Lemma 99.11.3. Let $\mathcal{Z}$ be an algebraic stack. The following are equivalent

1. $\mathcal{Z}$ is reduced, locally Noetherian, and $|\mathcal{Z}|$ is a singleton, and

2. there exists a locally finitely presented, surjective, flat morphism $\mathop{\mathrm{Spec}}(k) \to \mathcal{Z}$ where $k$ is a field.

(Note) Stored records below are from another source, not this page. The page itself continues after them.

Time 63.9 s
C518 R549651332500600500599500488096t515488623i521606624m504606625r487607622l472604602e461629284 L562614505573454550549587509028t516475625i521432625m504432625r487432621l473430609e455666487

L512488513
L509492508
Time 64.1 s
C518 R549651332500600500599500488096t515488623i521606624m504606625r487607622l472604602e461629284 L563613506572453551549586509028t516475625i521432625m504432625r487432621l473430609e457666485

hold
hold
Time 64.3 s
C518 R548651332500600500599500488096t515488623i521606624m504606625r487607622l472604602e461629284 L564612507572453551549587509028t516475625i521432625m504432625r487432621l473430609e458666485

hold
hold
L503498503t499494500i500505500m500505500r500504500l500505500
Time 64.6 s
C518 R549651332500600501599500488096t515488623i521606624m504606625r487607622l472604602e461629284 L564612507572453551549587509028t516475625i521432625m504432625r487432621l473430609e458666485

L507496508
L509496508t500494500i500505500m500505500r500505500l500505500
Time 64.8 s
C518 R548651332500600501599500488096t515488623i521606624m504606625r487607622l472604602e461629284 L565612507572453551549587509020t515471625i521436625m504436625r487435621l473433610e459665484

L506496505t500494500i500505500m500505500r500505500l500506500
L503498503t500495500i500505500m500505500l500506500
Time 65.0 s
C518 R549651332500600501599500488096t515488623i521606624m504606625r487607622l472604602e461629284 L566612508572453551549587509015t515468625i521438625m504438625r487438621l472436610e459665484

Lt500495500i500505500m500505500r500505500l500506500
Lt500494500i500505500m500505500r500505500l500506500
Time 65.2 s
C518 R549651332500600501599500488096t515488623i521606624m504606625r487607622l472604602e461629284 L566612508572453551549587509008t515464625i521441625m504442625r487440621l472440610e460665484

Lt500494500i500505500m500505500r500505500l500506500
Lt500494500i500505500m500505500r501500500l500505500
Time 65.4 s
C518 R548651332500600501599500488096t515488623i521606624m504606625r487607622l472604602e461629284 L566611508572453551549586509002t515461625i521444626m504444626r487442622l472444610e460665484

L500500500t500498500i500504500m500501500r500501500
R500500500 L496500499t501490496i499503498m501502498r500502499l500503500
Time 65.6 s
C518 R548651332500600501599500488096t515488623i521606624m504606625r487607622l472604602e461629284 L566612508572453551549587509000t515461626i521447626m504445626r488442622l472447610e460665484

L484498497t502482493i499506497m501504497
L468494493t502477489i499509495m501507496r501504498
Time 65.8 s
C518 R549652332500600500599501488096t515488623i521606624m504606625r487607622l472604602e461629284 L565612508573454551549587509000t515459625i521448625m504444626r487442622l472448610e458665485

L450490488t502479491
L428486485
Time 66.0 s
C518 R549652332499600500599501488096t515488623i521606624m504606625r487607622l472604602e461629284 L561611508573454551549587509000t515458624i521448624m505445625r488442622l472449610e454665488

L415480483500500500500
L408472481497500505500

Proof. Assume (2) holds. By Lemma 99.11.2 we see that $\mathcal{Z}$ is reduced and $|\mathcal{Z}|$ is a singleton. Let $W$ be a scheme and let $W \to \mathcal{Z}$ be a surjective smooth morphism. Choose a field $k$ and a locally finitely presented, surjective, flat morphism $\mathop{\mathrm{Spec}}(k) \to \mathcal{Z}$. Then $W \times _\mathcal {Z} \mathop{\mathrm{Spec}}(k)$ is an algebraic space smooth over $k$, hence locally Noetherian (see Morphisms of Spaces, Lemma 66.23.5). Since $W \times _\mathcal {Z} \mathop{\mathrm{Spec}}(k) \to W$ is flat, surjective, and locally of finite presentation, we see that $\{ W \times _\mathcal {Z} \mathop{\mathrm{Spec}}(k) \to W\}$ is an fppf covering and we conclude that $W$ is locally Noetherian (Descent on Spaces, Lemma 73.9.3). In other words (1) holds.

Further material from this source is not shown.